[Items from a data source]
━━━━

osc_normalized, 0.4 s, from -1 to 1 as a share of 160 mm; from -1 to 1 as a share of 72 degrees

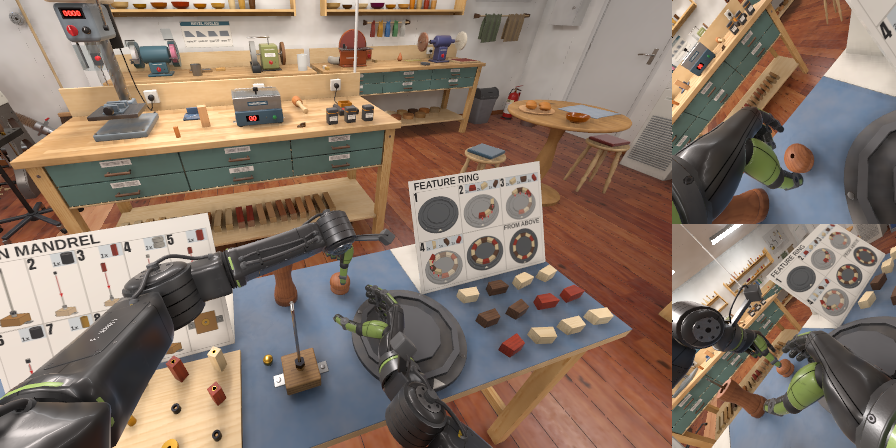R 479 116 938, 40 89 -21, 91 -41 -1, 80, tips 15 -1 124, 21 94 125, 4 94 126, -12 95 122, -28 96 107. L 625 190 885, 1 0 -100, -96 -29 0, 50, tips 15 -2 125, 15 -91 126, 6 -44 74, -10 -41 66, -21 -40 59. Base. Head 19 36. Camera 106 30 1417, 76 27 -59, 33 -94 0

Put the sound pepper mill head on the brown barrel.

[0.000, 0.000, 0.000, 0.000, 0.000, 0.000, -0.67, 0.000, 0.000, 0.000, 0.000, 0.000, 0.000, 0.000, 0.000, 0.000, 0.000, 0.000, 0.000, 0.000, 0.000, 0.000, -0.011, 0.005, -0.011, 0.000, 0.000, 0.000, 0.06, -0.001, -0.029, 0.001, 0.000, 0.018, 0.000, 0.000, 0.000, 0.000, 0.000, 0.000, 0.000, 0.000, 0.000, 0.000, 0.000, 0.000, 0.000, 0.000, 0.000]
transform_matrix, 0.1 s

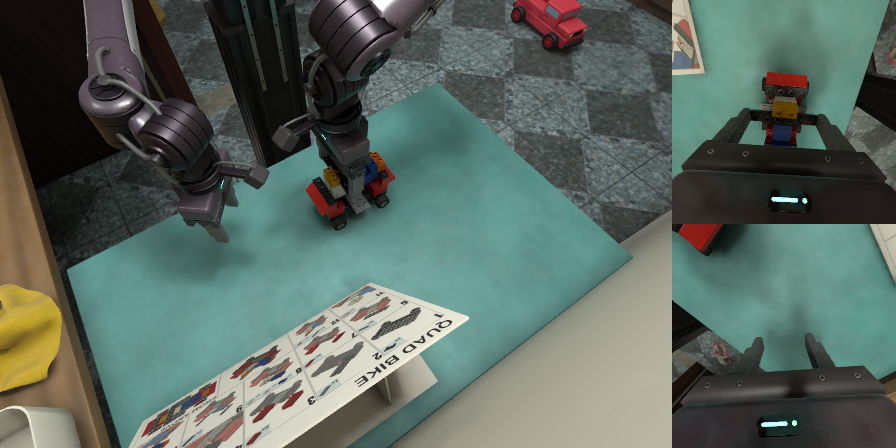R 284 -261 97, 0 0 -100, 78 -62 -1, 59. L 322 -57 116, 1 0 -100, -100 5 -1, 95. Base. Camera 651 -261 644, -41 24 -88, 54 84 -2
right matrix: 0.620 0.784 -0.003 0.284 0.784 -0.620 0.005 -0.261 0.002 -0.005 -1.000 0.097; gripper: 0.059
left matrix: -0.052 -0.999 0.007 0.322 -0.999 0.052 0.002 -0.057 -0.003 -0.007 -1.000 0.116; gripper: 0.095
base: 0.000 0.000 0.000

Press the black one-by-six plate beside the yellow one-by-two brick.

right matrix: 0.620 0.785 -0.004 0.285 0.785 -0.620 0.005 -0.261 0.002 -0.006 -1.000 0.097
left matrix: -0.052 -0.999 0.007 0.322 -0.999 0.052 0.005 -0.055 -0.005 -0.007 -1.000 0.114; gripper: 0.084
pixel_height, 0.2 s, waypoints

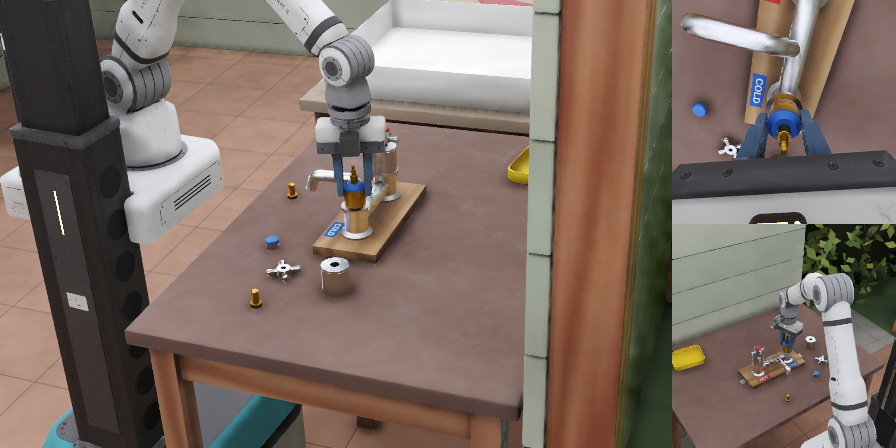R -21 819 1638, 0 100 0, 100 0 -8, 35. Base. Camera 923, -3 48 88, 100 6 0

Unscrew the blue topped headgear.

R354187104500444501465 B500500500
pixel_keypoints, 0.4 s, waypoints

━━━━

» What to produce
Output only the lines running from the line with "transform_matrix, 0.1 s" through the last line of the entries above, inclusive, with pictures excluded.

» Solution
transform_matrix, 0.1 s

R 284 -261 97, 0 0 -100, 78 -62 -1, 59. L 322 -57 116, 1 0 -100, -100 5 -1, 95. Base. Camera 651 -261 644, -41 24 -88, 54 84 -2
right matrix: 0.620 0.784 -0.003 0.284 0.784 -0.620 0.005 -0.261 0.002 -0.005 -1.000 0.097; gripper: 0.059
left matrix: -0.052 -0.999 0.007 0.322 -0.999 0.052 0.002 -0.057 -0.003 -0.007 -1.000 0.116; gripper: 0.095
base: 0.000 0.000 0.000

Press the black one-by-six plate beside the yellow one-by-two brick.

right matrix: 0.620 0.785 -0.004 0.285 0.785 -0.620 0.005 -0.261 0.002 -0.006 -1.000 0.097
left matrix: -0.052 -0.999 0.007 0.322 -0.999 0.052 0.005 -0.055 -0.005 -0.007 -1.000 0.114; gripper: 0.084
pixel_height, 0.2 s, waypoints

R -21 819 1638, 0 100 0, 100 0 -8, 35. Base. Camera 923, -3 48 88, 100 6 0

Unscrew the blue topped headgear.

R354187104500444501465 B500500500
pixel_keypoints, 0.4 s, waypoints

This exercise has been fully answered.